Primary aim: To evaluate the effect of surgery-induced changes in gut microbiota composition and dietary patterns from 3-M pre-surgery to 6-M post-surgery on 12-M post-surgical cognition, measured using sensitive neuropsychological tests.

Secondary aim: To evaluate the effect of surgery-induced changes in gut microbiota composition and dietary patterns from 3-M pre-surgery to 6-M post-surgery on 12-M post-surgical brain structure measured with magnetic resonance imaging (MRI) to assess brain volume, white-matter hyperintensities and cortical thickness.

Hypotheses for aims 1 and 2: Better quality microbiota and diet clusters (e.g., increased bacterial richness and diversity and greater low-saturated fat/high fibre intake) will be associated with increased performance on cognitive measures (higher total score on the neuropsychological test battery [primary] and its subscales [secondary]) and positive changes in brain measures (regional brain volume, hippocampal volume, cortical thickness and white-matter hyperintensities).

Exploratory aim: To examine biological changes (e.g., inflammatory state, hormonal changes, altered micronutrients levels and neuroactive microbial metabolites) pre- to post-surgery as potential mediating factors between microbiota/diet changes and cognitive/brain measures.

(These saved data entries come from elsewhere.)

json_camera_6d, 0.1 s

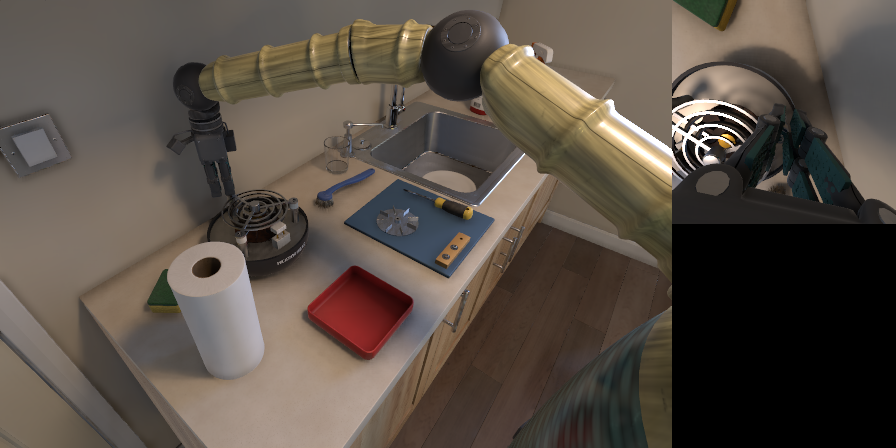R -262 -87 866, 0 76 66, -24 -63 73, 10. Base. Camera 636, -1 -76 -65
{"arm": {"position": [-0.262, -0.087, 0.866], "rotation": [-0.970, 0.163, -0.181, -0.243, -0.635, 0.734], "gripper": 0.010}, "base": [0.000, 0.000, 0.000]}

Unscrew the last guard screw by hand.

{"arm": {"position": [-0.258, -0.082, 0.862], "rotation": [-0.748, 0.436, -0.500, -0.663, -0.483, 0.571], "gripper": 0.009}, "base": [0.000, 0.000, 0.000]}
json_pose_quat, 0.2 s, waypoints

Outcome: We will explore what post-surgical biological measures (e.g., reduced inflammatory markers, lower leptin levels, etc.) might mediate or moderate the links between specific microbiota and diet clusters and changes in cognitive function and brain measures.

A total of 120 adult patients (≥ 30y yrs.) scheduled to undergo a first bariatric surgery along with 60 age-, sex-, and BMI-matched waitlist control group will be recruited and undergo assessments 3 months before surgery, as well as 6- and 12-months post-surgery, or an equivalent time for those on the waitlist. This study will also include the recruitment of 60 age-and sex-matched individuals who are not eligible for bariatric surgery, as an additional non-bariatric comparison group. Evaluations will include standardized questionnaires on demographics, health behaviors and eating habits, physiological assessments (anthropometrics, inflammatory and blood-based measurements, 24-hour urine and fecal sample collection), cognitive assessment by neuropsychological tests, and structural magnetic resonance imaging (MRI).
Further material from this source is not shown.